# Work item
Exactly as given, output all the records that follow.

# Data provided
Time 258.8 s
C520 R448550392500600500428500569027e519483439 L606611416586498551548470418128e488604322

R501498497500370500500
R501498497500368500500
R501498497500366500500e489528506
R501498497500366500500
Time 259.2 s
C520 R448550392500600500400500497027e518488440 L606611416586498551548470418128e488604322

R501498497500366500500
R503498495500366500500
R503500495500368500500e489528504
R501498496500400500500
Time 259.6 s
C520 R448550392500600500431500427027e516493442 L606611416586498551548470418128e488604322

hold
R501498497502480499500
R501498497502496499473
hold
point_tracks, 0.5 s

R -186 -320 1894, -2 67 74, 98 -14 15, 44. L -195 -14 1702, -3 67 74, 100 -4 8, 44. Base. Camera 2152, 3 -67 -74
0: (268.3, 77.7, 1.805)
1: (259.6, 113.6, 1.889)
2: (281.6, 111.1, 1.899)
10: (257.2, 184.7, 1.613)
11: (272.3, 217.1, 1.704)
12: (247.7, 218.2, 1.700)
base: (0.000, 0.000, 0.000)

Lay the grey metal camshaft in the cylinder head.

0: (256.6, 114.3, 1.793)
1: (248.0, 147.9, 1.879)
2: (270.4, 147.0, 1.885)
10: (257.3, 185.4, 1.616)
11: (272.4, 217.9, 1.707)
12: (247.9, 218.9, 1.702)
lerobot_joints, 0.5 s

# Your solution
Time 258.8 s
C520 R448550392500600500428500569027e519483439 L606611416586498551548470418128e488604322

R501498497500370500500
R501498497500368500500
R501498497500366500500e489528506
R501498497500366500500
Time 259.2 s
C520 R448550392500600500400500497027e518488440 L606611416586498551548470418128e488604322

R501498497500366500500
R503498495500366500500
R503500495500368500500e489528504
R501498496500400500500
Time 259.6 s
C520 R448550392500600500431500427027e516493442 L606611416586498551548470418128e488604322

hold
R501498497502480499500
R501498497502496499473
hold
point_tracks, 0.5 s

R -186 -320 1894, -2 67 74, 98 -14 15, 44. L -195 -14 1702, -3 67 74, 100 -4 8, 44. Base. Camera 2152, 3 -67 -74
0: (268.3, 77.7, 1.805)
1: (259.6, 113.6, 1.889)
2: (281.6, 111.1, 1.899)
10: (257.2, 184.7, 1.613)
11: (272.3, 217.1, 1.704)
12: (247.7, 218.2, 1.700)
base: (0.000, 0.000, 0.000)

Lay the grey metal camshaft in the cylinder head.

0: (256.6, 114.3, 1.793)
1: (248.0, 147.9, 1.879)
2: (270.4, 147.0, 1.885)
10: (257.3, 185.4, 1.616)
11: (272.4, 217.9, 1.707)
12: (247.9, 218.9, 1.702)
lerobot_joints, 0.5 s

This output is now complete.